Barnard Kids Free The Fish
by Melissa Bailey | May 1, 2006 10:50 AM | Permalink | Comments (0)
“Don’t step on the fish!” cautioned Armando Harris (pictured) to a wading teacher as he peered into the water to track the tiny fish he had set free in the stream. As part of a statewide effort to reintroduce a nearly vanished species from the Connecticut River Watershed, Harris and fellow students at the Barnard Environmental Studies Magnet School released baby Atlantic salmon into East Haddam’s Eight Mile River.
Third- and fourth- graders at Barnard had been watching these salmon grow since January, when the fish arrived as tiny eggs in a tank. Friday, the fish had grown just big enough to release. So 80 students took the trip to a quiet stream in Devil’s Hopyard State Park.
The buses wound through country roads, past riverside cottages, farms and rustic stone walls. “A lot of them have never seen a place like this before,” said Marjorie Drucker, the school’s science coordinator and field trip director. She’s been taking kids on salmon-replenishing trips for 11 years. Each year, they take a tank of 200 eggs, watch them evolve into fish fry, and release them in cold northern waters.
The bus pulled into the quiet park to meet Dick Bell of the Connecticut River Salmon Association. His group gets salmon eggs from the state Department of Environmental Protection and teaches schoolkids to raise and release them. Bell passed out red plastic cups and gave each kid a little fry to pour into the stream.
Students had been waiting for this moment for months. They knew the salmon’s life cycle by heart, spitting out the stages — “Parr! Smolt! Fry!” — with ease.

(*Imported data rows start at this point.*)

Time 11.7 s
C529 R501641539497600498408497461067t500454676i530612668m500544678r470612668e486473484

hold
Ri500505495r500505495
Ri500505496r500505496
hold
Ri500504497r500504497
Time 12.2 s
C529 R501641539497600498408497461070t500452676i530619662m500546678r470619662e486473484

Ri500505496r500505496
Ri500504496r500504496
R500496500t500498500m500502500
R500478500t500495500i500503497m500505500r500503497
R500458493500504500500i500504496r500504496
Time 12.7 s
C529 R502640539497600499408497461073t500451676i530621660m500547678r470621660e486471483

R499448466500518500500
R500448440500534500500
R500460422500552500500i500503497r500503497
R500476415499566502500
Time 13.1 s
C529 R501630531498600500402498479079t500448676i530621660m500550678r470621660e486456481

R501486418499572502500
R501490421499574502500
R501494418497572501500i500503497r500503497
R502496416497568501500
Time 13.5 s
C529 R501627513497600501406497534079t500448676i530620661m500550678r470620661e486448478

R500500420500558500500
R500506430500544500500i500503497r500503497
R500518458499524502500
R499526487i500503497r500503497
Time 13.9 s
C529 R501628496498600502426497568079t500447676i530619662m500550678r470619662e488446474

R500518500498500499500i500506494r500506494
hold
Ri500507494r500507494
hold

“You’re doing a wonderful thing, trying to bring a creature back from extinction,” he told the eager cup-holders. Years ago, the salmon flourished in the streams. They swam north to cold, fast waters like the Eight Mile River, where they could lay eggs safely under rocks. Once grown, they swam south to the Atlantic. When it was time to lay eggs again, they made the trip upstream.
Then “the dams got to them,” explained Bell. Manmade barriers prevented upstream trips. About 200 years ago, the species all but vanished from the waterways of the Connecticut River, he said. Today, with “fish ladders” built into dams, Bell’s group thinks salmon have chance at a comeback.
With 850 dams in the Connecticut River, they’re tackling a tall task. Bell called reintroduction a “long shot,” but he’s seeing some small progress. Last year, 186 Connecticut-River-born fish made their way back up the streams after their journey to the Atlantic. His group works with Barnard and 62 other Connecticut schools to contribute to the effort.
Students leapt to the task. Squatting down in the moss — eww! — they poured the creatures out. “Where did it go?” asked one, peering into the stream.
Others poked through the trees, moss and mud to hunt for living things. “I saw a spider eating its prey,” said fourth-grader Benjamin Tramel. “I never seen that before — well, on TV, but not in person.”
Nigel Banks said the trip was even better than last year. “I saw more living things than I expected,” he said — “I saw a frog that that I didn’t expect to see there.”
Kennesia Graham discovered “different kind of rocks — silver rocks that you never seen before.”
“The best thing I found was a slimy thing!” said Troi Branham, pointing to a sketch she’d made on a clipboard. It reminded her of the anemone she’d seen in class. Earthworms caught her eye, too. “I don’t see a lot of worms where I live.”